British heavy industrial polluters often see their carbon costs nearly cut in half if the country crashes out of the EU without any deal this autumn.
Updated guidelines released on Monday show the UK government intends to introduce a domestic tax of lb16 ($19) per tonne of CO2 emitted from power stations and industrial sites from 4 November. The aviation sector wouldn't be susceptible to the tax.
In the UK, the tax would replace the EU emissions trading plan, where permit prices have soared near to EUR30/t ($33) and therefore are forecast to continue climbing. Plus a falling pound, it enhances the prospect of the significantly lower carbon price in great britan than you are on the continent.
The tax will come into force when the UK fails to negotiate a withdrawal cope with the EU by 31 October, when it is due to leave the bloc.
The rate of lb16/t price was initially suggested through the UK government in the 2023 budget, once the EU carbon price fluctuated between EUR17 and EUR20/t and the pound sterling was stronger against the euro.
At time, the Scottish and Welsh governments objected towards the proposal on the basis it handed an excessive amount of capacity to the centralised UK Treasury.
Power generators would continue being subject to an lb18/t surcharge on top of the tax – a total rate lower than they pay at present.
Meanwhile, “the rest of the heavy industry will be left free,” Chaitanya Kumar, senior policy advisor in the Green Alliance think-tank, told Climate Home News.
A low UK carbon price risks slowing down decarbonisation of the country's industrial sector, Kumar said.
Since January this season, the EU has frozen the UK’s capability to obtain free allowances and auction carbon credits underneath the bloc’s emissions trading scheme. The UK government is forecast to lose a minimum of lb1.1 billion in revenue this year consequently, according to think-tank Sandbag.
The probability of the united kingdom leaving the EU with no deal on 31 October has significantly increased, after Boris Johnson was elected pm by Conservative Party members a week ago.
Johnson has repeatedly said he would take the country out of the EU on Halloween whether or not the bloc can agree with new withdrawal terms together with his government. The default situation is really a no-deal Brexit.
The government said the tax rate for years beyond 2023 could be set during future budget announcements, which usually occur in the autumn, however the specifics are yet unknown.
Phil MacDonald, who leads think-tank Sandbag's work on carbon pricing, told CHN there was yet no clear trajectory within the cost of the tax beyond 2023, leaving investors unable to plan.
“The carbon tax should be drawn from the annual political cycle. It's really no good for business to be subject to the vagueness the carbon tax might be changed,” he said.
MacDonald also warned the reduced tax rate could damage britain's reputation as a likely host of next year's UN climate talks.
“It wouldn't be a great search for the UK to lessen its carbon price lower than the rest of the EU. It might set a poor precedent for carbon pricing,” he said.
The move could also visit a temporary rise in coal generation in the united kingdom next year, using the possibility of coal-fired power plants returning online, Yan Qin, lead analyst at data consultancy Refinitiv Carbon, told CHN.
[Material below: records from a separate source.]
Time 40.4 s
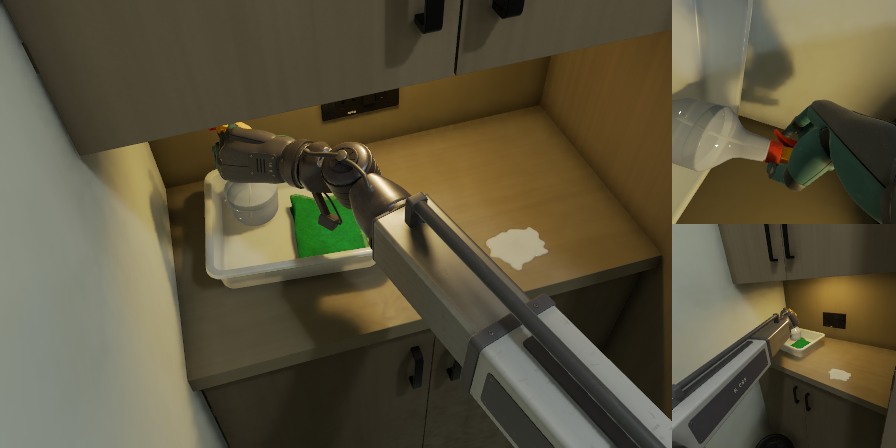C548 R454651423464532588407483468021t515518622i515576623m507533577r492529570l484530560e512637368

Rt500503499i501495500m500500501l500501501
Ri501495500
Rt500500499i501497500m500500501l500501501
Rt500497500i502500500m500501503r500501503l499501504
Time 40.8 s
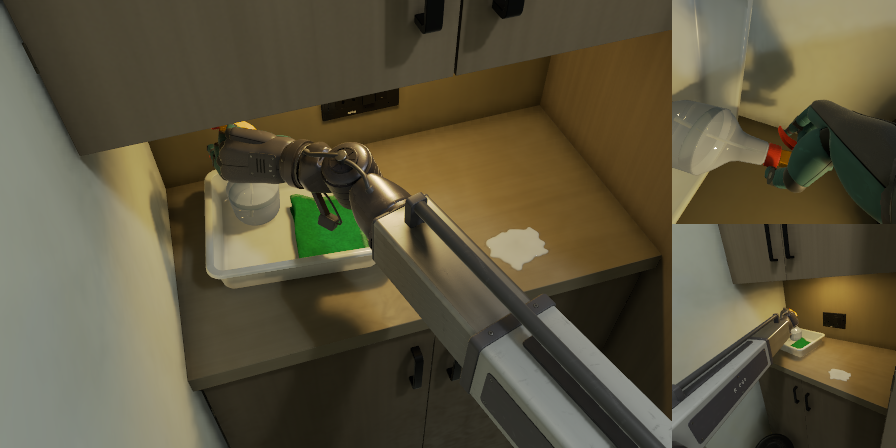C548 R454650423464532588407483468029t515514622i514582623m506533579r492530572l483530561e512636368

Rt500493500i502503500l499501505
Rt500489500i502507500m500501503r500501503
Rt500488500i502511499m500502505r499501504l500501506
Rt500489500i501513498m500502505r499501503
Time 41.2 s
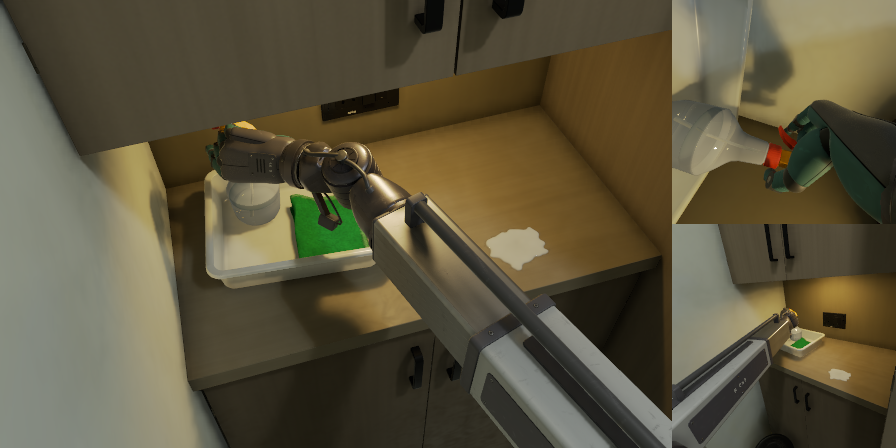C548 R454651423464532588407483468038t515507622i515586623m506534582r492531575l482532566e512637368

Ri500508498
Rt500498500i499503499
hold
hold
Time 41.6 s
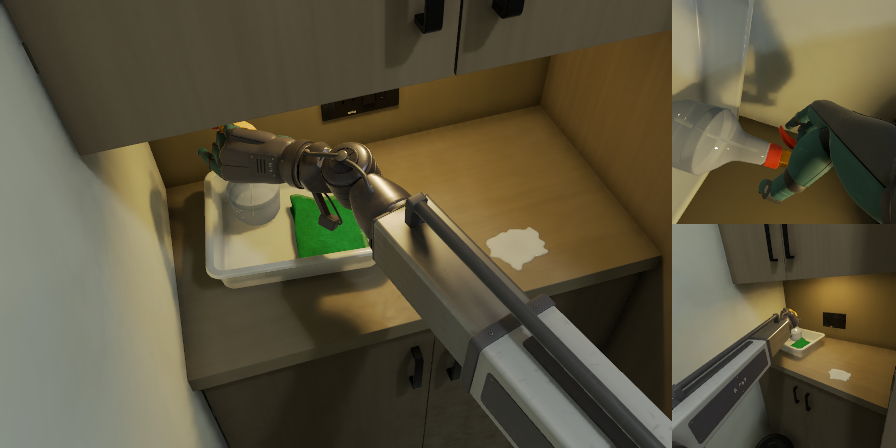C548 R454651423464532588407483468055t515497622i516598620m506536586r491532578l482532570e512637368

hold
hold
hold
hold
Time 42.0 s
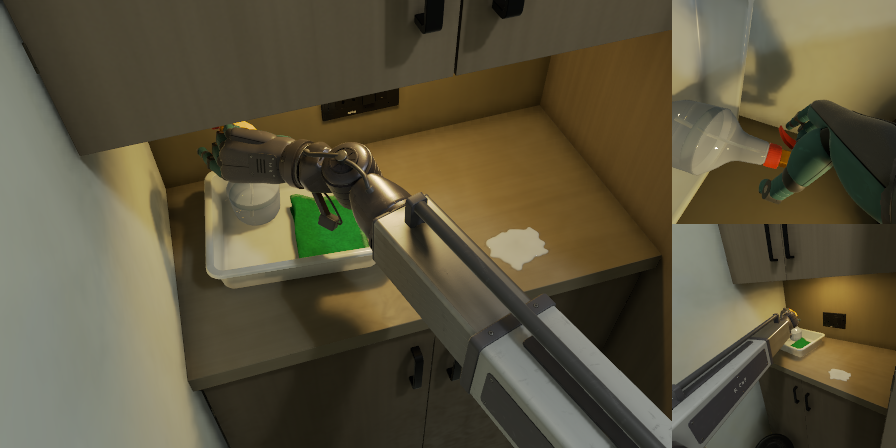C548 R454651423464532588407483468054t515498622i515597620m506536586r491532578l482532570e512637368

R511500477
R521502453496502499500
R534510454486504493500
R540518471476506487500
But the “outlook for coal in the united kingdom is gloomy”, she added, pointing to dwindling coal capacity and persisting low gas prices that would eventually offset the results of a low carbon price on coal.
Besides the looming prospect of a no-deal Brexit, the UK government is considering long-term choices for carbon pricing following a country's departure in the EU.
Its preferred choice is the creation of a UK emissions trading scheme that may be associated with the EU market, based on official documents.
The government has sought the recommendation of their official advisers, the Committee on Global warming, on the issue and a reply is expected shortly.
Even if this was the adopted option, “it couldn't be assumed that it would happen quickly,” said Kumar from the Green Alliance, adding that Switzerland has unsuccessfully tried to link its emissions trading sell to the EU's for the past seven years.
“This is less to do with the technical aspects and much more with the political ones,” he said.